Development of the web app
To open the vending machine, the user has to enter the 3-digit code via a web app, which is also located on the vending machine. As soon as the machine is open, the user can simply take out their products and close the vending machine again. The vending machine automatically recognises the products removed in real time, displays them on the shopping card in the web app and automatically processes the payment.
Results
The calculated Precision and Recall of the trained model are very promising. The frequency of true-positive predictions can be derived from the precision. The higher the precision, the fewer false positive results are predicted. For the trained model, the precision is 97.62 %.
The recall can be used to determine the frequency of correct predictions of the label bounding boxes. The higher the recall, the fewer false negative results occur. The recall for the trained model is 93.18%.
Overall, the trained model seems to be able to make reliable predictions. In an early test in a real environment, the product recognition still shows some weaknesses despite the excellent metrics, meaning that errors are recognized from time to time. However, these could be corrected by using some heuristics. This involves flattening the recognised products in the shopping cart to significantly reduce incorrect recognition.
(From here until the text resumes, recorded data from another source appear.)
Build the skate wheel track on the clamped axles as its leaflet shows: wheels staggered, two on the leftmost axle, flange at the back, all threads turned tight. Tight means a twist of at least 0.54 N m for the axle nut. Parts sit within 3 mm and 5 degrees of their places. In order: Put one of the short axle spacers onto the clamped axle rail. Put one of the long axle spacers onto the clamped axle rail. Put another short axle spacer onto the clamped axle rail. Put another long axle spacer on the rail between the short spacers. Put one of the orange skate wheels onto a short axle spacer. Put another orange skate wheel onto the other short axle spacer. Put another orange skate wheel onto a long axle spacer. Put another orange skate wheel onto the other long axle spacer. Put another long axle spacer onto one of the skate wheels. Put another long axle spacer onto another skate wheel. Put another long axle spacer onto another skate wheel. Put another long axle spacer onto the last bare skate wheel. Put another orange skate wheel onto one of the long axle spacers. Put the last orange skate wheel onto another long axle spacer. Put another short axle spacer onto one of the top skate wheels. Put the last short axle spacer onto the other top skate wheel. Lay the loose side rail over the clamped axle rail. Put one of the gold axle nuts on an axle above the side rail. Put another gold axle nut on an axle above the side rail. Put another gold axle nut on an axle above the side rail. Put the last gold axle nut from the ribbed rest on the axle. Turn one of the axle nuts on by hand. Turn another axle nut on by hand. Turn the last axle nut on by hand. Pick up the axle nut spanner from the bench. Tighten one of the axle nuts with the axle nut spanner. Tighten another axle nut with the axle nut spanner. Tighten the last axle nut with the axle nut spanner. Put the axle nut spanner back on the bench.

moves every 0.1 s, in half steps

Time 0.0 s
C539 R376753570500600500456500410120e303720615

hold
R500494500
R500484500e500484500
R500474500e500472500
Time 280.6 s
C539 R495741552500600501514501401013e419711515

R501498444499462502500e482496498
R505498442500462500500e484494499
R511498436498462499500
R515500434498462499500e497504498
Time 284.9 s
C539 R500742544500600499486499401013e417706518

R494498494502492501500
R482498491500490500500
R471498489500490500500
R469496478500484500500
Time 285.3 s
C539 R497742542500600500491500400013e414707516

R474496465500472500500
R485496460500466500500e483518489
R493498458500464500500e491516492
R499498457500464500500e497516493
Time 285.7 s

In our first test with 15 predictions, there was only one test with false positives, but these were automatically corrected by our shopping card heurisitc. The recognition rate of this test was therefore 93.33 %.
The precondition for our results was that the products in the vending machine were carefully sorted or kept at a distance. As soon as the products are on top of each other or very close to each other, the detection fails.
What happens next?
The AutoML Vision model used was sufficient for the proof of concept. But obviously there is still a lot of room to improve the prototype. A detection rate of up to 98% seems realistic with a customized model developed just for this use case. For this purpose, a model could be developed that not only recognises products on the basis of features in the image.
A model that first recognises objects and then identifies objects could increase the recognition rate. In addition, a model could be trained for each product so that new products can also be included in the inventory list without having to retrain the entire model to reduce scaling issues.
To solve the problem of overlapping products, several cameras could be installed from different angles. Recognition can also be improved by training the model with significantly more images with a very chaotic inventory and images with more artefacts.